Сергей Максимов - След грифона
Действительно, Суровцев, с детства отличавшийся бледностью, в этот волнующий для него момент был крайне бледен.
– Есть и еще одно обстоятельство. Военная карьера у вас складывается весьма успешно, и я хотел бы вас сразу же предостеречь насчет того, что вашу радость от заслуженных наград разделят не все окружающие. Вы уже не мальчик и должны понимать, что причиной такой нелюбви и ваш фронтовой опыт, которым, к сожалению, обладают не все офицеры, а также ваша фамилия. С сегодняшнего дня я устным приказом запрещаю обращение к вам как к Мирку. И не возражайте, – закусывая, продолжал генерал. – Мне виднее.
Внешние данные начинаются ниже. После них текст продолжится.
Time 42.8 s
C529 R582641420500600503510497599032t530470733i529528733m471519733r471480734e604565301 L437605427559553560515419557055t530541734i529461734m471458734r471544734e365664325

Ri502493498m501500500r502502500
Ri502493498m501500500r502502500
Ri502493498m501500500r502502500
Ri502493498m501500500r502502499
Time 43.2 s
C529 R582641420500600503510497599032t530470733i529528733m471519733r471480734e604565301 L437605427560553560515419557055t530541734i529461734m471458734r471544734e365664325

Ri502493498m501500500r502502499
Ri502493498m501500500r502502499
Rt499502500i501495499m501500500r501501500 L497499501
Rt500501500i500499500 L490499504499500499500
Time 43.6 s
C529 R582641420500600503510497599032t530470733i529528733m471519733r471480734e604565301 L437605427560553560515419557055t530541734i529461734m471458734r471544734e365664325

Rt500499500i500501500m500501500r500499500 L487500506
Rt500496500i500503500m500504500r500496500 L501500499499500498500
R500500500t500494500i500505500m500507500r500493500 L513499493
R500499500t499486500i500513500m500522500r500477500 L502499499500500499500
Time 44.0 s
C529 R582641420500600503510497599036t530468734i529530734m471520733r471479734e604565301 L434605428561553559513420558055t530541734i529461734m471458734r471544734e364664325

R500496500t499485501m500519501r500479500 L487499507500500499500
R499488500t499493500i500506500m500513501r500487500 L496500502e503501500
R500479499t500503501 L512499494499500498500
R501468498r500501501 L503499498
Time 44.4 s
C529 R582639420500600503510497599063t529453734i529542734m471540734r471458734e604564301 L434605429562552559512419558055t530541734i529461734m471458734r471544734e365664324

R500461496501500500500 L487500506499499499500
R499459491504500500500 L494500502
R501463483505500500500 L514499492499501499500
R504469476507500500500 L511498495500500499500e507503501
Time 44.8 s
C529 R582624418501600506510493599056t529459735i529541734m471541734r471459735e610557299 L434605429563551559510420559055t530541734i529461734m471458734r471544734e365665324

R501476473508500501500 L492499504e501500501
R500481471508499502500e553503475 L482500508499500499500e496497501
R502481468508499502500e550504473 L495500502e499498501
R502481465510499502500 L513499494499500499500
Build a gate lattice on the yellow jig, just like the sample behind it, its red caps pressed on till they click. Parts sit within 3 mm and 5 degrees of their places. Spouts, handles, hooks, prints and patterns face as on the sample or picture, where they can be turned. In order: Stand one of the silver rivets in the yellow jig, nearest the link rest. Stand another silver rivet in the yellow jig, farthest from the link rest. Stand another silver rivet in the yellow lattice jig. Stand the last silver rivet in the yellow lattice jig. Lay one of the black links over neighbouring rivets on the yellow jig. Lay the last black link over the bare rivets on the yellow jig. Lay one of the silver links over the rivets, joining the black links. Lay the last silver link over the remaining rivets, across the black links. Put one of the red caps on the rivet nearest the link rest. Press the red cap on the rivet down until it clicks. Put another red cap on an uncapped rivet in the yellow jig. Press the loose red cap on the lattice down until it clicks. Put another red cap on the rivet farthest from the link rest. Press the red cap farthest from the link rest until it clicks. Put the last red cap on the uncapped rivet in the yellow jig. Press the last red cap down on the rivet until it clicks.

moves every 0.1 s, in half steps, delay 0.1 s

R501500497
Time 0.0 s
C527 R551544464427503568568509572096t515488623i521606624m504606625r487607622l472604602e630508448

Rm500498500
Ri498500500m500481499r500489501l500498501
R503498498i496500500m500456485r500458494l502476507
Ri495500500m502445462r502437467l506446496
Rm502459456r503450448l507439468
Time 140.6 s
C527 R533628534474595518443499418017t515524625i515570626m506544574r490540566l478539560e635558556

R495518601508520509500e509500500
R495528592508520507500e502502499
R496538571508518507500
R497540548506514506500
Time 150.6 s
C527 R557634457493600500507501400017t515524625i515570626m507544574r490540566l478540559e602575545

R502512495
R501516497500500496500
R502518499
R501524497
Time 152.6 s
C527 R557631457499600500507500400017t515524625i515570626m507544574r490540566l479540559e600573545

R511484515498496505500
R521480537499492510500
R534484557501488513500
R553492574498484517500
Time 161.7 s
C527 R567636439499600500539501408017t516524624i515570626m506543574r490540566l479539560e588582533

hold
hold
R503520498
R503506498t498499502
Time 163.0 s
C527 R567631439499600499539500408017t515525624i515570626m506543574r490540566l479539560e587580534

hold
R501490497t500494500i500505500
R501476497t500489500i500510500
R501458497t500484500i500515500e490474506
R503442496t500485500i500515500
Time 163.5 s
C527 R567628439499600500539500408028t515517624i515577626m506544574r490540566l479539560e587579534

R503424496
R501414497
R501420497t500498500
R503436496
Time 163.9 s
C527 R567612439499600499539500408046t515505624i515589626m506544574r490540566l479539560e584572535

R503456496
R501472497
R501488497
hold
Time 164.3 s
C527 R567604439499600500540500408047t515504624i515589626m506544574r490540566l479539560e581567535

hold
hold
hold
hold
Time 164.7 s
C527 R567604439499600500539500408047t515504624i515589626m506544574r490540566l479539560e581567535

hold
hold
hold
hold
– Ваше превосходительство, Александр Николаевич, позвольте вас еще раз поблагодарить за столь живое участие в моей судьбе.
– Вы закусывайте, закусывайте. Не стоит благодарности. Это мой долг. Хотя не скрою, что уважаю и по-братски люблю вас. Вы, если хотите, живое воплощение моих представлений о современном молодом офицере. Во-первых, умница. Во-вторых, человек храбрый. Скромны и в меру честолюбивы. Ровно настолько скромны, насколько это необходимо для человека военного. Ваша недавняя провинциальность – даже она – также в известной мере приятна. Нет этой столичной развращенности. Я покровительствую вам и считаю это естественным. Вот Владимир Федорович все сетует на евреев за их приверженность к соплеменникам, а сам помог он кому-нибудь из своего окружения?
– Что-что, а своего собрата еврей будет тащить за уши. И, будьте уверены, протащит даже в Синод Русской православной церкви.
– Да не о евреях я. О нас, многогрешных.
– Надо признать, что в этом вопросе я свинья-свиньей. Я уже и сам чувствую, что в последние годы только то и делаю, что выискиваю всякую пакость. И сам себя спрашиваю: «А зачем я это делаю, если мне это поперек души?» Ты прав, никому я не помог. Скорей бы на фронт!
– Ты становишься похож на чеховских сестер. Только вместо «в Москву, в Москву» говоришь «на фронт, на фронт». И потом... Почему я считал для себя принципиальным помогать своему крестнику? «У тебя, Додя, – говорит какой-нибудь Мордахей сыну, – могут все отнять. Но никогда не смогут отнять знания и ремесло. Так приобретай их». Так учат в еврейских семьях. И правильно делают.
– А не потому ли капитан такой целеустремленный, что наполовину немец? – вдруг воскликнул Джунковский.
– А это ты у него сам спроси. Хотя он немец намного меньше, чем ты поляк.
– Скажите, капитан, что вы об этом думаете? – действительно спросил Джунковский.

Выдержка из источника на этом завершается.